Reinforcement Learning (RL) algorithms exhibit high sample complexity, particularly when applied to Decentralized Partially Observable Markov Decision Processes (Dec-POMDPs). As a response, projects such as SampleFactory, EnvPool, Brax, and IsaacLab migrate parallel execution of classic environments such as MuJoCo and Atari into C++ thread pools or the GPU to decrease the computational cost of environment steps. We are interested in optimizing the decision-level of human-AI joint operations, so we introduce a compute-efficient Dec-POMDP engine natively architected in C++ called Hide-And-Seek-Engine. By employing Data-Oriented Design (DOD) principles, explicit 64-byte cache-line alignment to remove false sharing, and a zero-copy PyTorch memory bridge using pinned memory and Direct Memory Access (DMA), our engine sustains throughput of up to 33,000,000 steps per second (SPS) in a single-agent, 1024-environment, decentralized observations on an AMD Ryzen 9950X (16 cores). Ten agents reduces FPS to 7M SPS with generating random actions contributing 1/3rd the total runtime for reference. The engine achieves a throughput increase of approximately 3,500$\times$ over the baseline single threaded vectorized NumPy implementation and successfully trains cooperative multi-agent policies via PPO, DQN, and SAC in minutes, validating both its performance and generality.

Editorial analysis

A structured set of objections, weighed in public.
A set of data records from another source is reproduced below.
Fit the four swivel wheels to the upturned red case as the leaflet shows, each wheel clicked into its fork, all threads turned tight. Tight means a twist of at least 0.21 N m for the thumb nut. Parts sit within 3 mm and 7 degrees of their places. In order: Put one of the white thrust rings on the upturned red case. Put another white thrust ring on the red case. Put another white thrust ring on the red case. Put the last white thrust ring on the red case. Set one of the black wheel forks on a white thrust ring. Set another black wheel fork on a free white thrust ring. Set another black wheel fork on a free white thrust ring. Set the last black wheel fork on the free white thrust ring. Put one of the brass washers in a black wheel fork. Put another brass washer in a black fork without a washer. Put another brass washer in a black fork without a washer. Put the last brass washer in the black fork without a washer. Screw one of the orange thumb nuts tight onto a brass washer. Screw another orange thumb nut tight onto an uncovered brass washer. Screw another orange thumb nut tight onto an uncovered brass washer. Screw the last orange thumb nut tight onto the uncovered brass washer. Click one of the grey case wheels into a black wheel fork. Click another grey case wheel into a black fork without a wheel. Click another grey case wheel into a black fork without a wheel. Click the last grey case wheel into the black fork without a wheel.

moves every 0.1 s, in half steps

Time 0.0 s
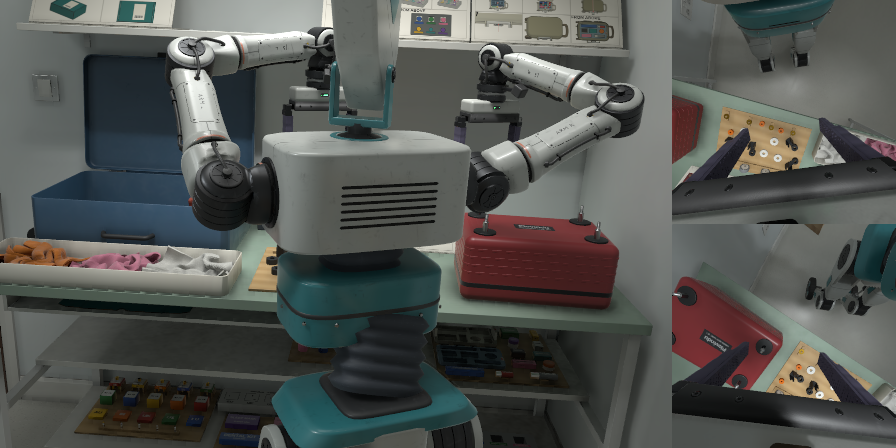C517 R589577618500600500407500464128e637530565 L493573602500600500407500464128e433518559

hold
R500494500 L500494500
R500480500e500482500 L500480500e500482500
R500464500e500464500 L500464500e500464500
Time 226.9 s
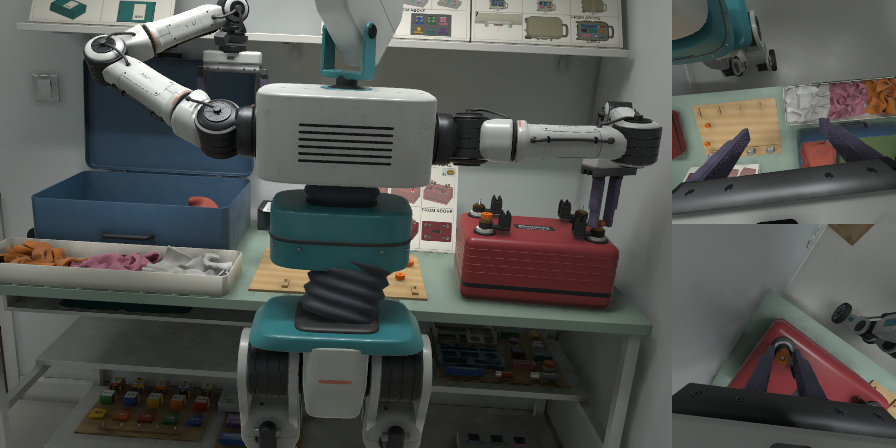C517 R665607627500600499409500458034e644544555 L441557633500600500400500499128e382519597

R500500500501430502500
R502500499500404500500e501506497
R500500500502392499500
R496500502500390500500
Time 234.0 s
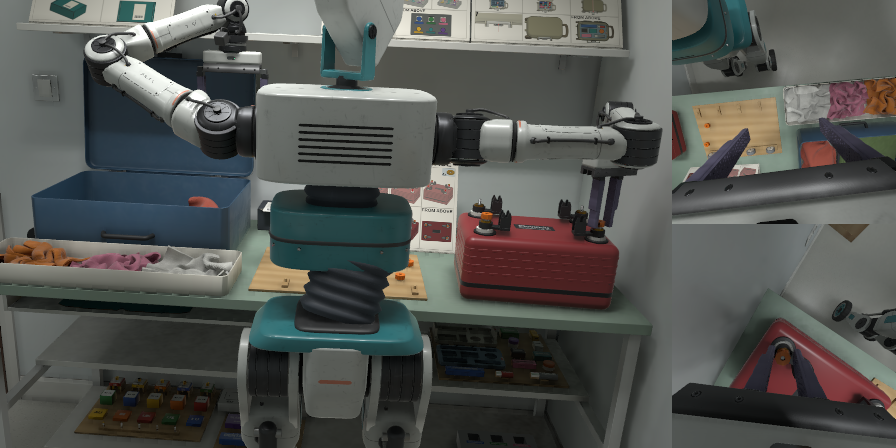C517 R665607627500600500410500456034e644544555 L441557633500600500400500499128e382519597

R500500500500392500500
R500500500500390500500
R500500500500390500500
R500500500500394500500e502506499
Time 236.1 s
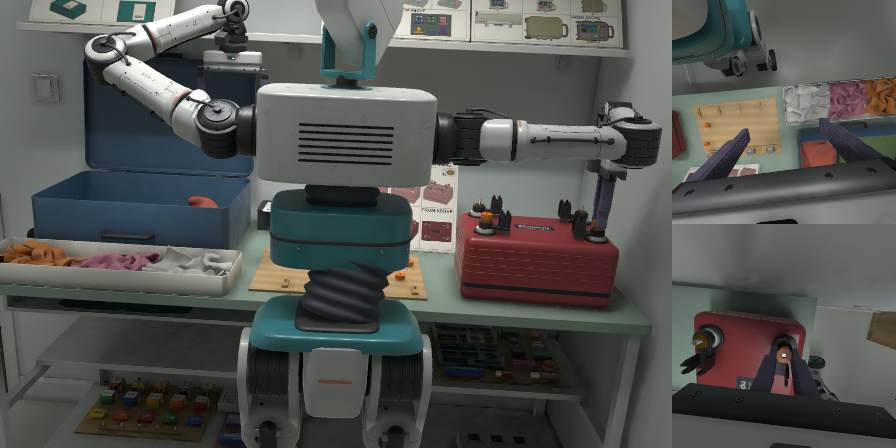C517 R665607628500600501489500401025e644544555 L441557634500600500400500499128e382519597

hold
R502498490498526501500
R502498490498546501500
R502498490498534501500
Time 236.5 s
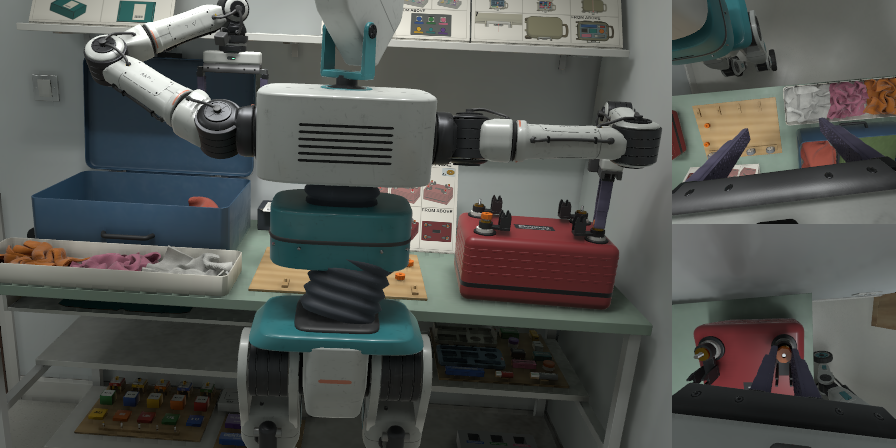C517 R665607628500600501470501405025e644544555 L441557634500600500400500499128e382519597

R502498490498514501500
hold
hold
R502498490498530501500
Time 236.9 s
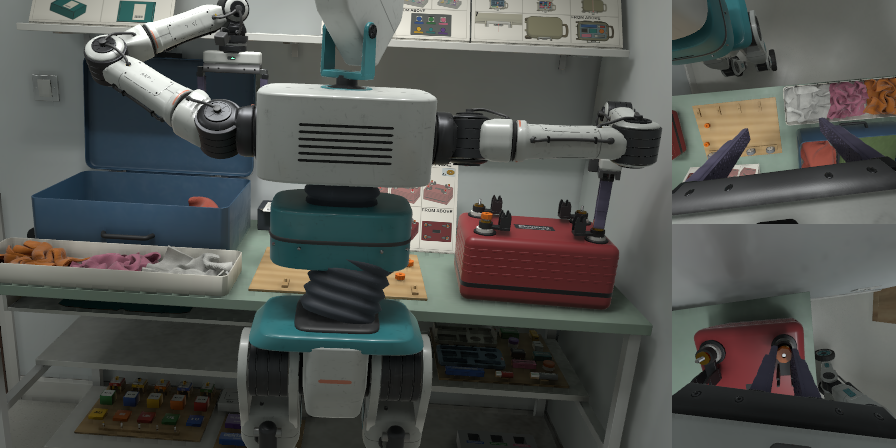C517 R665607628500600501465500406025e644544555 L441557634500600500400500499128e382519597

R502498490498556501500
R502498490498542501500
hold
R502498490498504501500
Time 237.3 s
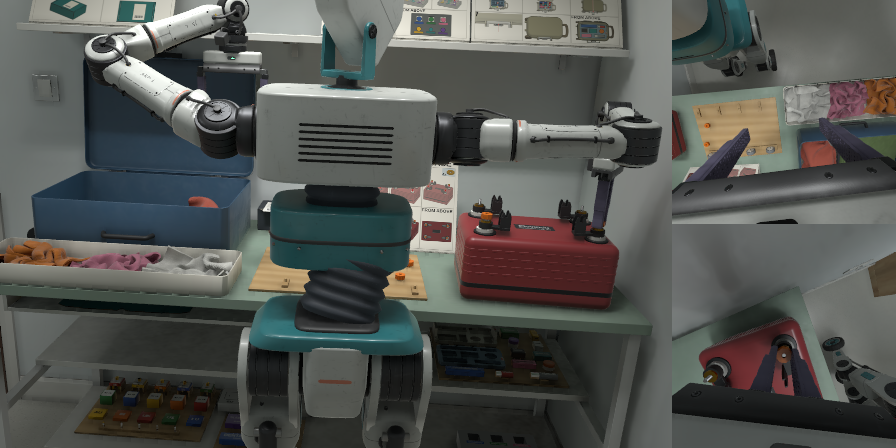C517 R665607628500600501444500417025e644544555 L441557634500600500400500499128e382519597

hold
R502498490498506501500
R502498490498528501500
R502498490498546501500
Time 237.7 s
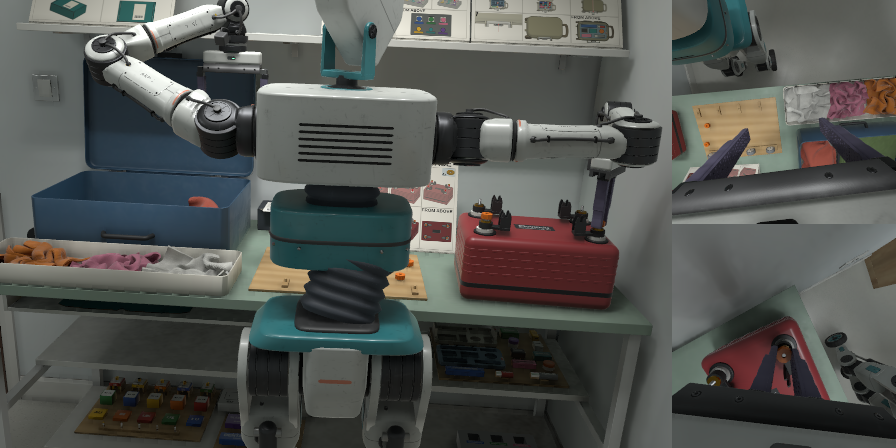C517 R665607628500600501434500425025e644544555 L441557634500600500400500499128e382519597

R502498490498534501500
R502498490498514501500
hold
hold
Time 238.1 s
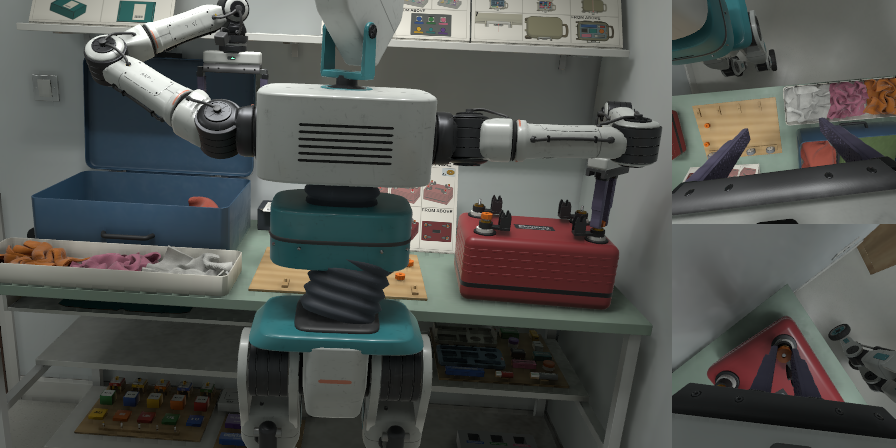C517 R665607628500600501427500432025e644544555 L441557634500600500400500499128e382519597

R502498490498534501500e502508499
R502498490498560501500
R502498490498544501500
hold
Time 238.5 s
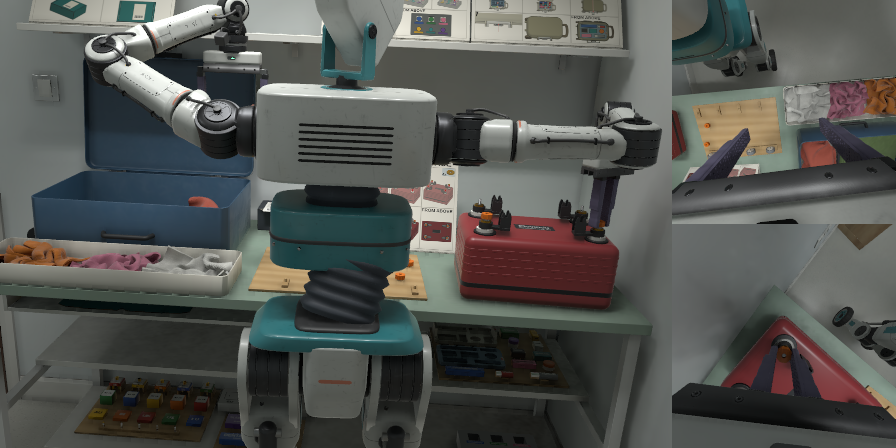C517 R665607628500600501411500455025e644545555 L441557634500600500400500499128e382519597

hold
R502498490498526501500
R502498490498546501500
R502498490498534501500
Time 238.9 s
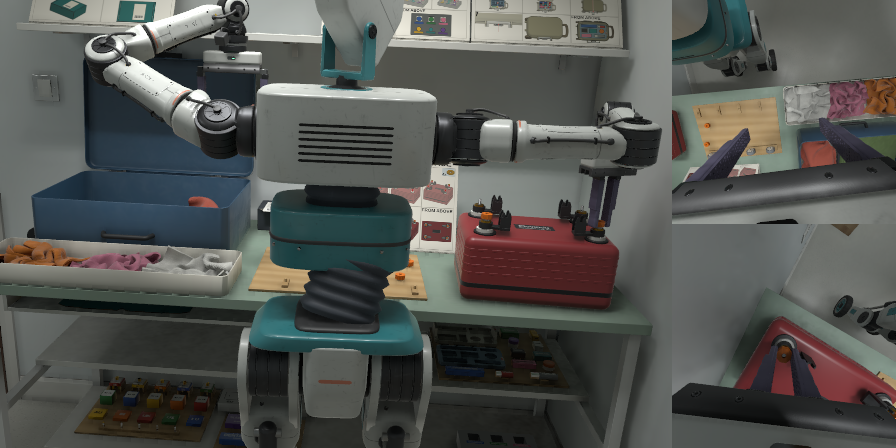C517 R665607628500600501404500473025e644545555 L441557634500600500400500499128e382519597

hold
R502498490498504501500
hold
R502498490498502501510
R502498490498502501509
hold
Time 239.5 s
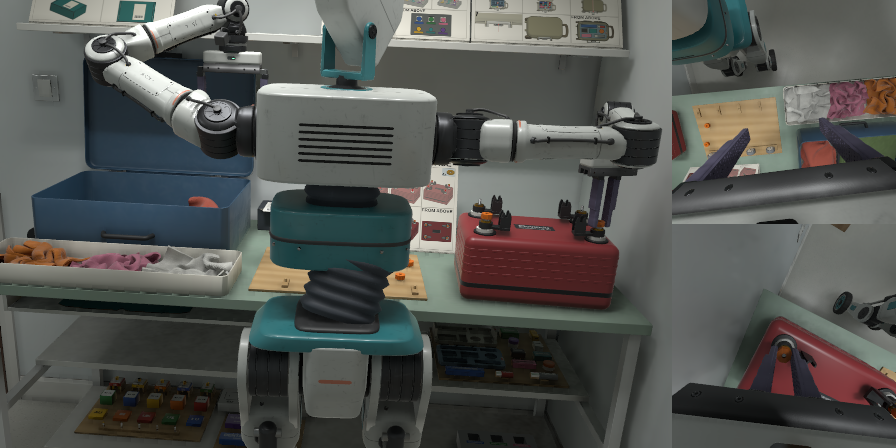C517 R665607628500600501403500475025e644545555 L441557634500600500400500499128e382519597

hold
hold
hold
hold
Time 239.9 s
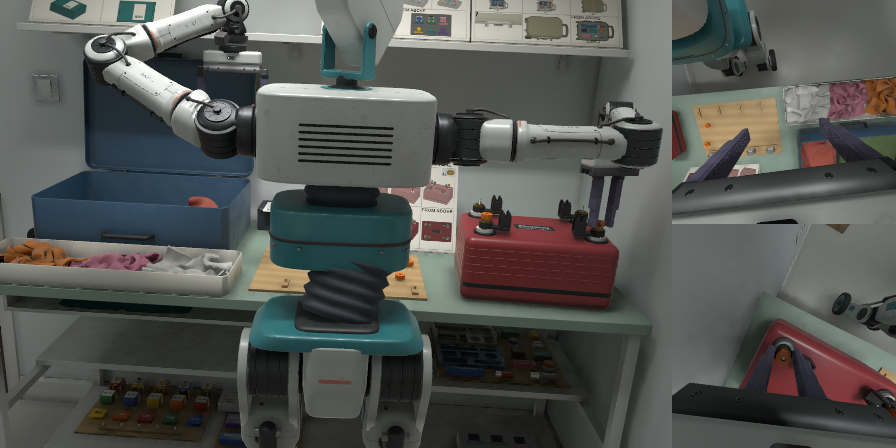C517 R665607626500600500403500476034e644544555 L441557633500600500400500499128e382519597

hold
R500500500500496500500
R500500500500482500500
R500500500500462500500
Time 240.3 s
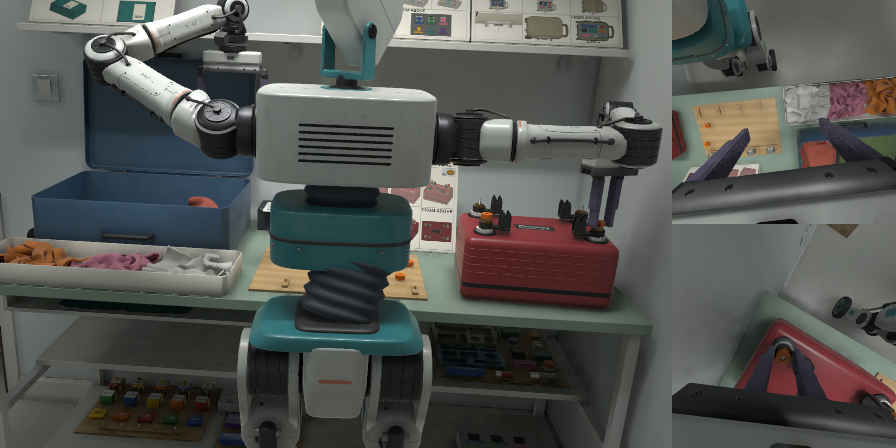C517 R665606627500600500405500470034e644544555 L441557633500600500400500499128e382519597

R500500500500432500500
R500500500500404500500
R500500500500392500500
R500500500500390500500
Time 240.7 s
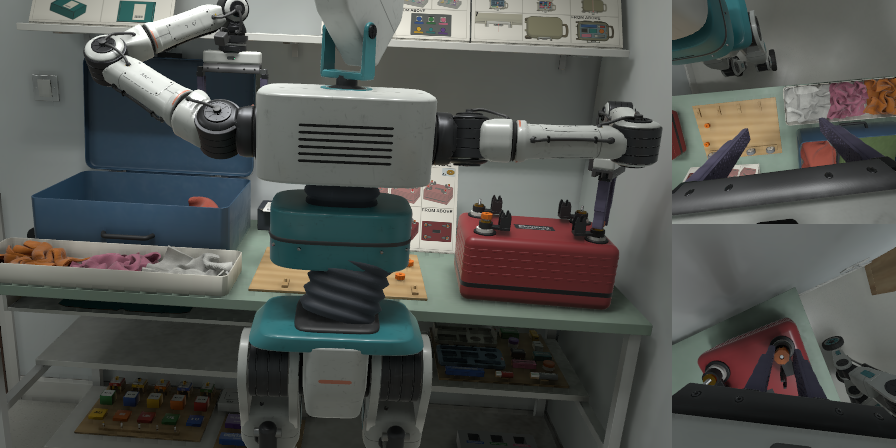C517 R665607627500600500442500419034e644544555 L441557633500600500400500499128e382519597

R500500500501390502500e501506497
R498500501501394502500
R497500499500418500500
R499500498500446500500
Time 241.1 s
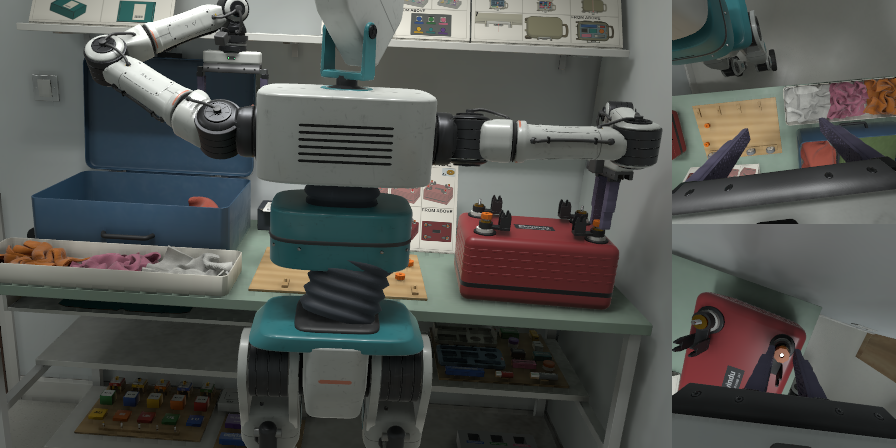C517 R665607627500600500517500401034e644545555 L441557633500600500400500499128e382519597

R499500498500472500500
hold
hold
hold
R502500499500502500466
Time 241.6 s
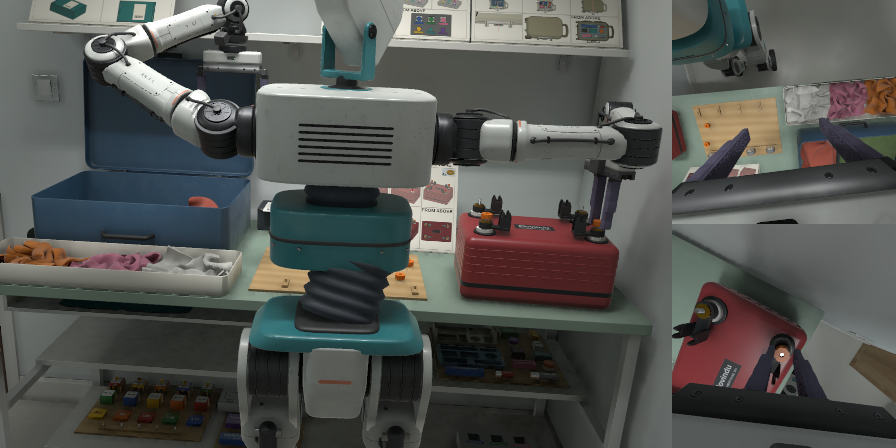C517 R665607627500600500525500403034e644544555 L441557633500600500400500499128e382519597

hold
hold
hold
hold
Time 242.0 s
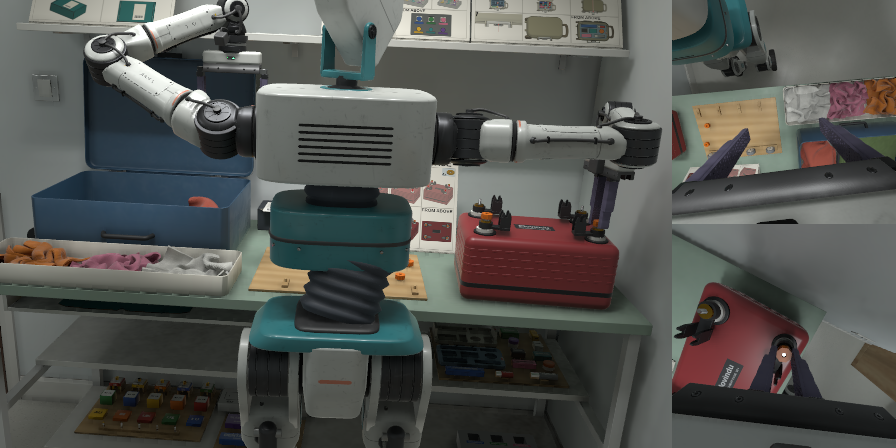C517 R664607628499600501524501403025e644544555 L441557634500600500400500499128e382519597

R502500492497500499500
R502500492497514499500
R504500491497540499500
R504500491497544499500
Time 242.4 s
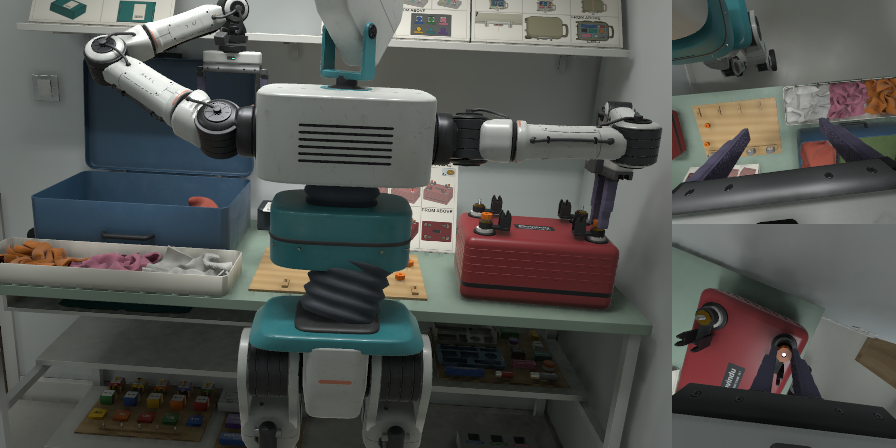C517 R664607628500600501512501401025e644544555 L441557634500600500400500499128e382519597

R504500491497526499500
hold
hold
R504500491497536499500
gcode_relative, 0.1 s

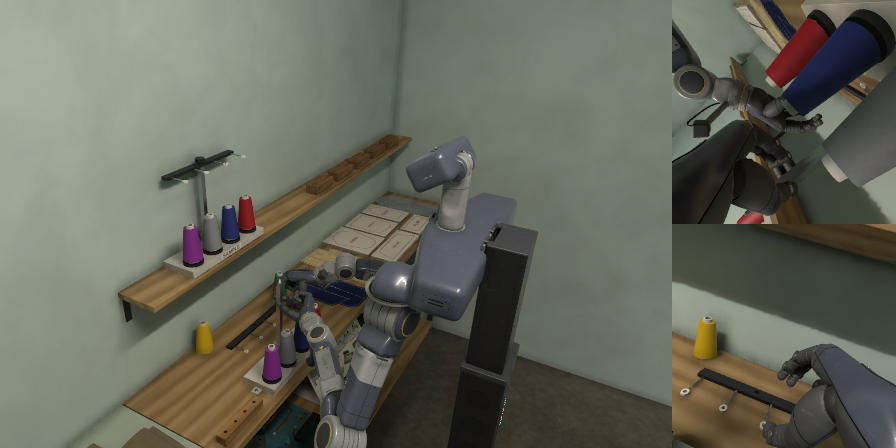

Desk editor's note, referee report, simulated authors' rebuttal, and a circularity audit. Tearing a paper down is the easy half of reading it; the pith above is the substance, this is the friction.

Desk Editor's Note private letter to a colleague

This is a practical C++ engine for fast Dec-POMDP simulation with solid engineering choices, but the headline throughput numbers lack the benchmark details needed to evaluate them properly.

read the letter

The paper introduces HASE, a C++ simulator built specifically for decentralized partially observable multi-agent environments. It applies data-oriented design, 64-byte cache alignment to avoid false sharing, and a pinned-memory zero-copy bridge to PyTorch. The reported result is up to 33 million steps per second for 1024 single-agent environments on a 16-core Ryzen 9950X, falling to 7 million steps per second with 10 agents, for a claimed 3500x speedup over a single-threaded NumPy baseline. They also show the engine can run PPO, DQN, and SAC training to produce cooperative policies in minutes. That combination of multi-agent Dec-POMDP support and direct ML framework integration is the actual new piece; most existing high-throughput simulators target single-agent or fully observable cases. The optimizations are straightforward and targeted at the right bottlenecks for this workload. The main weakness is the performance evaluation. The abstract gives the big numbers and notes that random action generation accounts for roughly a third of runtime at 10 agents, but it does not describe the timing loop in enough detail to know whether decentralized observation construction, action sampling, or the full trainer round-trip is included. There are no variance numbers, no hardware configuration beyond the CPU model, and no comparison against other parallel simulators. Without that, the 33M SPS figure is difficult to interpret as sustained usable throughput. The work is aimed at researchers who need faster simulation for cooperative multi-agent RL in partially observable settings. It is worth a serious referee if the authors expand the methods section on benchmarking and add a few more baselines; the engineering is clear enough to deserve that review.

Referee Report

3 major / 2 minor

Summary. The paper introduces the Hide-And-Seek-Engine (HASE), a C++ Dec-POMDP simulator for multi-agent hide-and-seek operations. It applies Data-Oriented Design, explicit 64-byte cache-line alignment to avoid false sharing, and a zero-copy PyTorch bridge via pinned memory and DMA. The central empirical claims are a peak throughput of 33 million steps per second (SPS) for single-agent, 1024-environment, decentralized-observation configurations on a 16-core AMD Ryzen 9950X, scaling to 7 million SPS at 10 agents (with random-action generation accounting for one-third of runtime), a 3500× speedup versus a single-threaded vectorized NumPy baseline, and successful training of cooperative policies with PPO, DQN, and SAC in minutes.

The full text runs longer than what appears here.